Only when we grasp just how indebted we are to our Heavenly Father can we appreciate just how merciful He is to us. The father didn’t owe the younger son anything; the younger son owed everything to his father, and then some. And yet, when the father caught sight of him, he ran to him, embraced him, fitted him with the finest clothes, and threw a feast for him. The extravagance of the father’s mercy is beyond comprehension in light of his son’s indebtedness. And the same is true for our Heavenly Father’s mercy toward us: the extravagance of it is beyond comprehension.
The Mass we celebrate each Sunday is the feast of the Father’s mercy. We owe God everything. One of the ways we attempt to repay this debt, even though it is ultimately beyond repayment, is to participate in Mass. And Mass isn’t efficient, it’s extravagant. We recognize that there is never a point where we can say, “that’s enough.” What we owe God, in terms of worship, is always more than what we can offer Him. That is why we wear costly vestments and use vessels made out of gold at Mass. That’s why we build expensive churches. That’s also we repeat things at Mass. When we sing the Sanctus, it would be more efficient to say, “Holy Lord, God of Hosts,” but instead we say, “Holy, Holy, Holy Lord, God of Hosts.” When we sing the Gloria, it would be more efficient to say, “we praise you for your glory,” but instead we say, “we praise you, we bless you, we adore you, we glorify you, we give you thanks for your great glory.” All of these mean the about same thing, but we repeat them, we string them together, because we recognize that we can never worship God enough. It’s not efficiency, but extravagance, which is proper to our worship. Our indebtedness to God is too great to ever say, “that’s enough.”
So where are we at in our sense of indebtedness to God? This sense of indebtedness is not meant to make us feel bad, but to make us acknowledge just how incomprehensible God’s mercy is toward us. If we think we have fulfilled all our debts to God by avoiding sin and going to Mass, then we are like the older son.
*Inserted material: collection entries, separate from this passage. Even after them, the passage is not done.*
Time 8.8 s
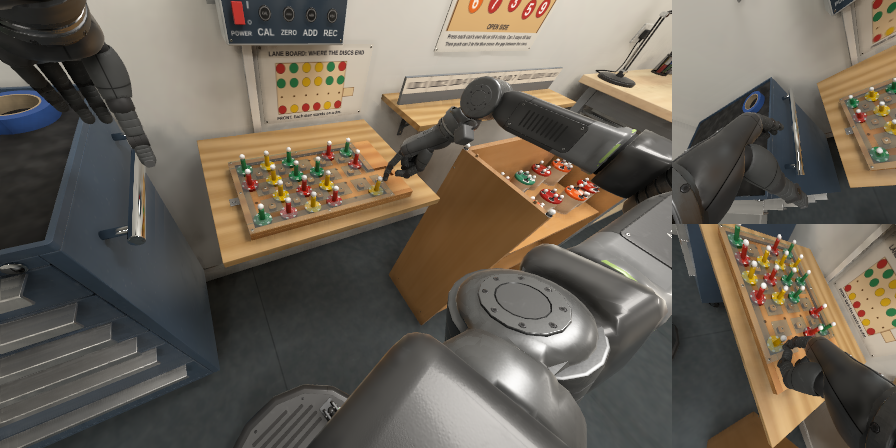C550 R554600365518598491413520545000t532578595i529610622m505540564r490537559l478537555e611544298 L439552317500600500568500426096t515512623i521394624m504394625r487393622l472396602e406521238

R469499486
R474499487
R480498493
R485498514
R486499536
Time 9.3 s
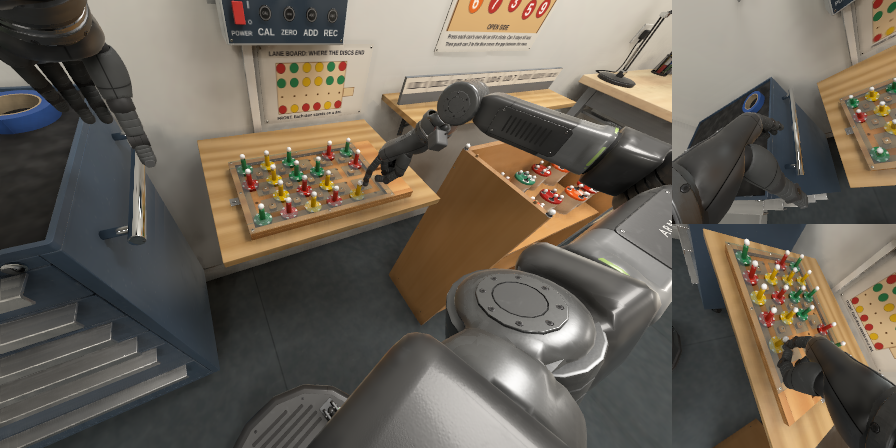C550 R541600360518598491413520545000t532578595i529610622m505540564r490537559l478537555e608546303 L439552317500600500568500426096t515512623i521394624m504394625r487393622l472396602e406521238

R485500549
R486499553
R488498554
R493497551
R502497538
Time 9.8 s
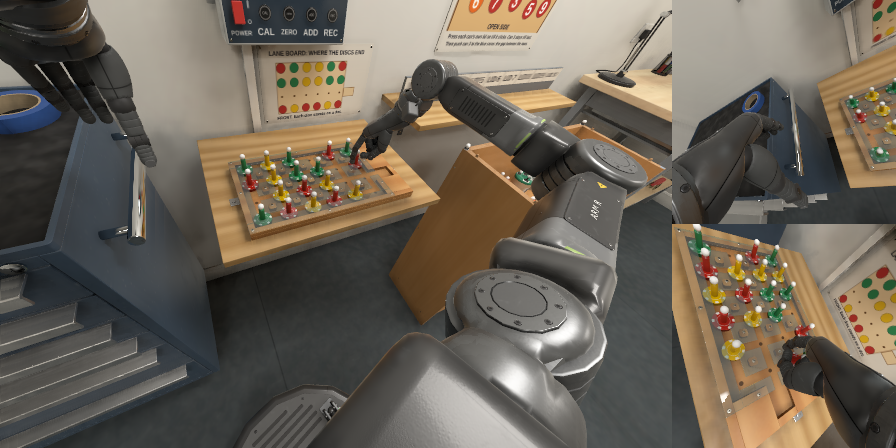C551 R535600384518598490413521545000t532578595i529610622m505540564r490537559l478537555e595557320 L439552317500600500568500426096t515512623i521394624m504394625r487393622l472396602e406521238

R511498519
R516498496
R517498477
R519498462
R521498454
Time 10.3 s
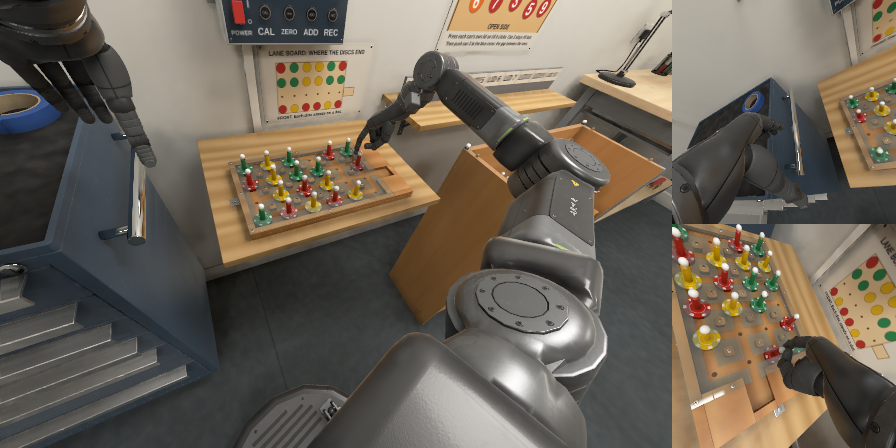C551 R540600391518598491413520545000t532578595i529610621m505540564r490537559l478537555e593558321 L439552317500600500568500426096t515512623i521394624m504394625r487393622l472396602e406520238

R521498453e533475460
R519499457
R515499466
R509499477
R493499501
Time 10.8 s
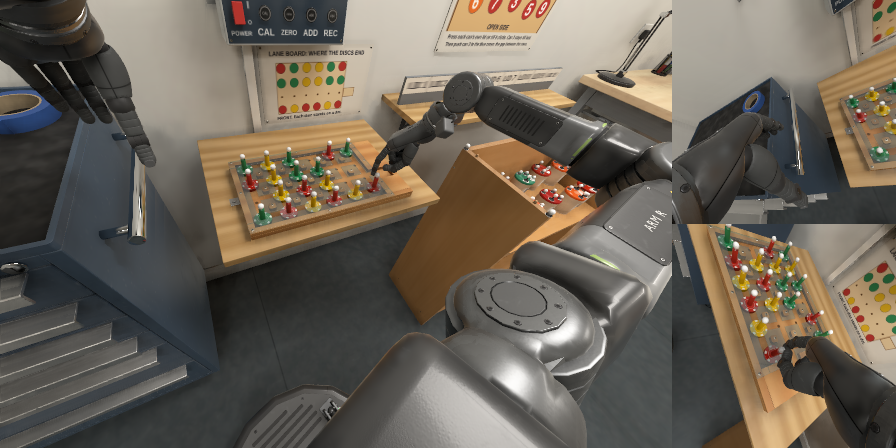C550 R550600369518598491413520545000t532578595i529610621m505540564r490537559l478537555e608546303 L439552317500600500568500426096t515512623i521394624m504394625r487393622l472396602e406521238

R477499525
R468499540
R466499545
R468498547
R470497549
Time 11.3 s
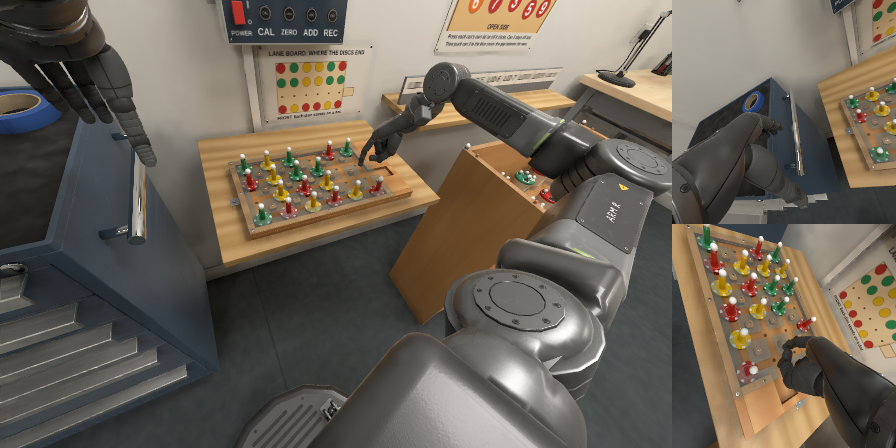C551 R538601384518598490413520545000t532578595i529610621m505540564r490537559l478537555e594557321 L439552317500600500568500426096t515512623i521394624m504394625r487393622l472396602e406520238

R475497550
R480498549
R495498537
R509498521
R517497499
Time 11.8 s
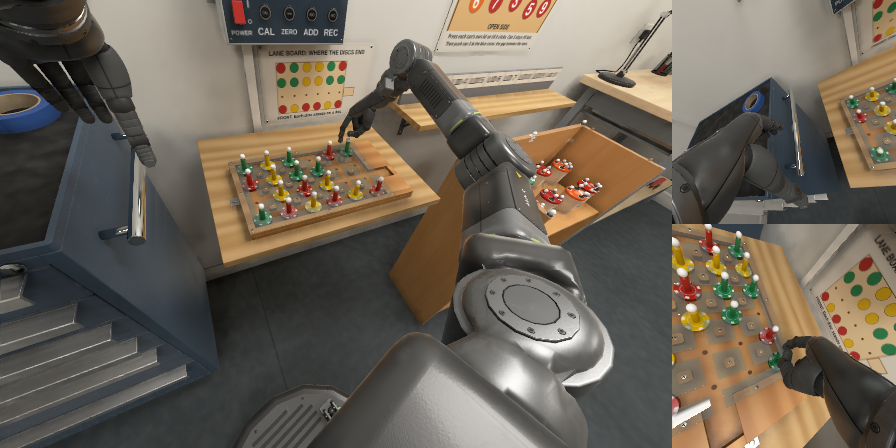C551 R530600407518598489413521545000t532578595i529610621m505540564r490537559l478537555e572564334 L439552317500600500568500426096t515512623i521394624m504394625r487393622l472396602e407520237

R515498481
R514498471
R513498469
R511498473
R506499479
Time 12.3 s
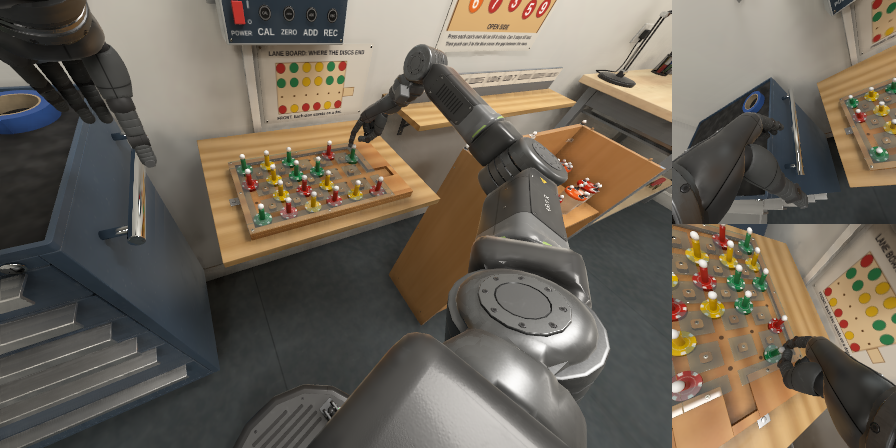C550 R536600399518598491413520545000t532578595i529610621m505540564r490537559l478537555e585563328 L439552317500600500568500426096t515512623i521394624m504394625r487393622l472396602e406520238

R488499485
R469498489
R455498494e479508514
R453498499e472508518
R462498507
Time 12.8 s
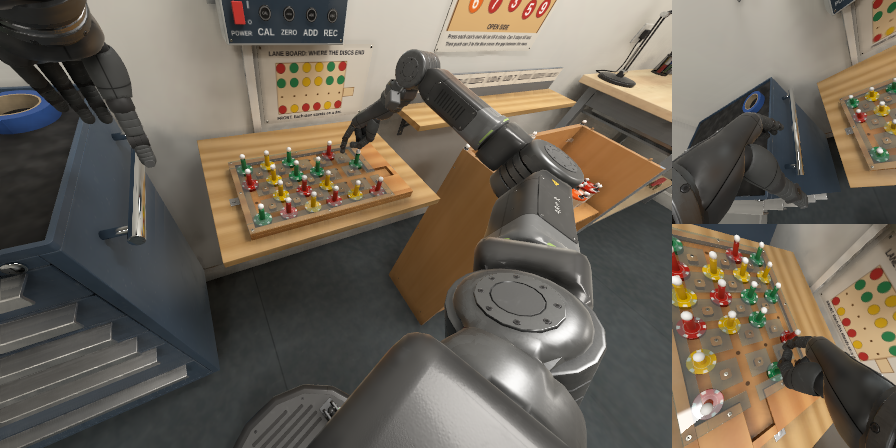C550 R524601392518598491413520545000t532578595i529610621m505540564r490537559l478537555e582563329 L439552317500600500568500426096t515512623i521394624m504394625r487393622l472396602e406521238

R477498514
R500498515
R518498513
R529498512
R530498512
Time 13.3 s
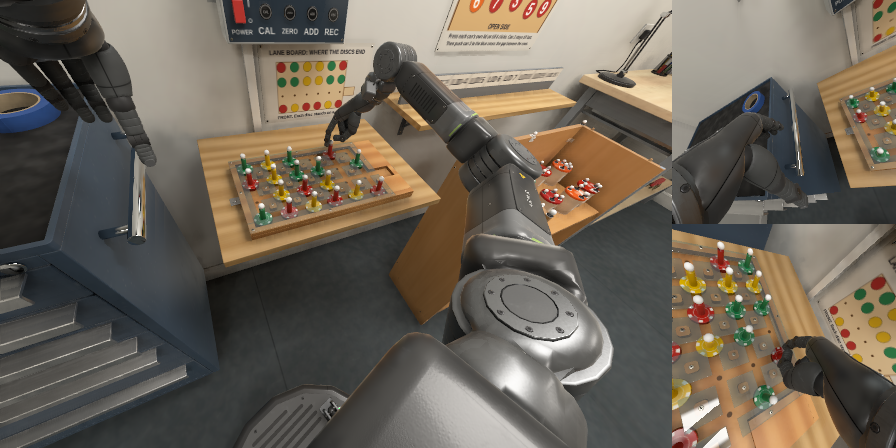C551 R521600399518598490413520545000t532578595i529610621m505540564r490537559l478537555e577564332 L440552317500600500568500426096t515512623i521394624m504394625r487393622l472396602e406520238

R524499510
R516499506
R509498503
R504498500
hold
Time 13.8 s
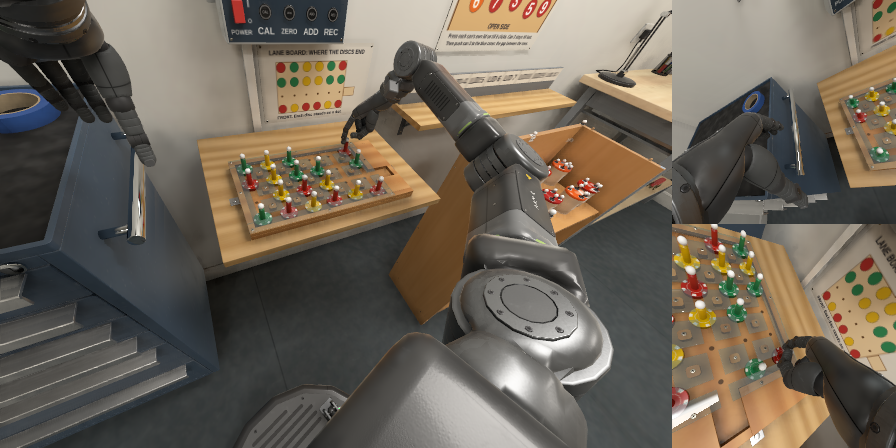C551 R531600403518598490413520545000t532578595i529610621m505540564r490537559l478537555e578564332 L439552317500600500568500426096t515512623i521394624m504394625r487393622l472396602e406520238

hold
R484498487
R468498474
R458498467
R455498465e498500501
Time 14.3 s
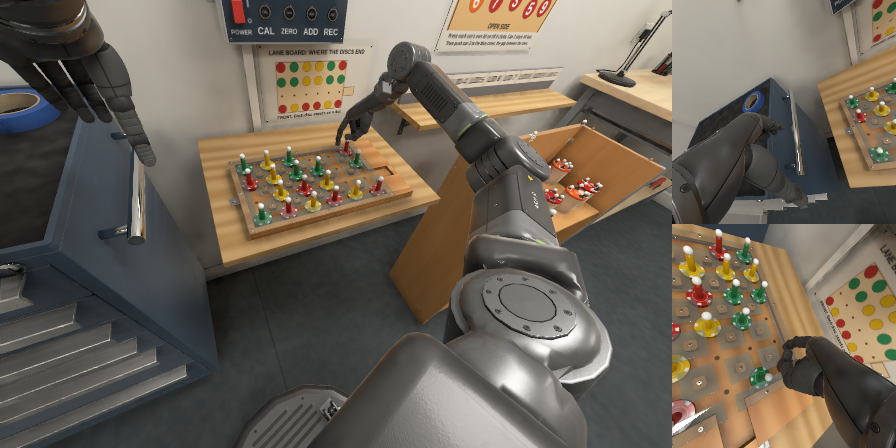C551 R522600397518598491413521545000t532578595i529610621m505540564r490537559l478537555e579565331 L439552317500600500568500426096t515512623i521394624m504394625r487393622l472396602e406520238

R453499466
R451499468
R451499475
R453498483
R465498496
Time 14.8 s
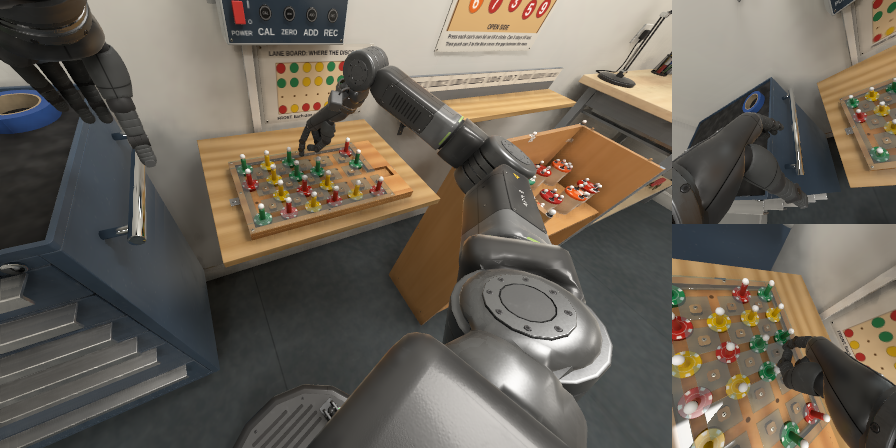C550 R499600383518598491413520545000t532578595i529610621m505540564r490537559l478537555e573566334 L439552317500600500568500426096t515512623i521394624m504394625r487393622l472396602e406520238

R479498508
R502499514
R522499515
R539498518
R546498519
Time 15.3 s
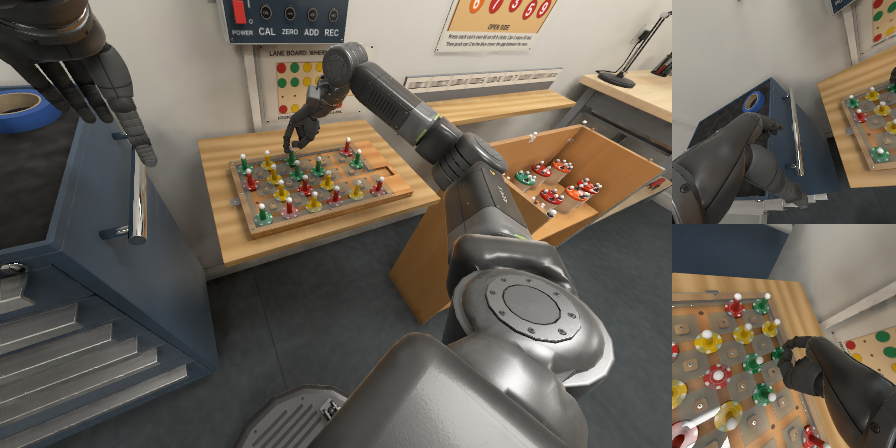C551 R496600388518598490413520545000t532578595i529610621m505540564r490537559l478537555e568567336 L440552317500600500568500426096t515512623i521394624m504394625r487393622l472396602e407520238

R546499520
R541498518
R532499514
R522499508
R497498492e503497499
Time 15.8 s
If we don’t think sin is big deal or that deliberately skipping Mass is a grave injustice, then we are like the younger son, but we haven’t yet come to our senses and decided to come home. Just as the father’s mercy was on offer to both sons in the gospel, so is our Heavenly Father’s mercy on offer to us. Let’s acknowledge our indebtedness, let’s be reconciled to our Father, and let’s join in the feast of His unfathomable and inexhaustible mercy. Amen.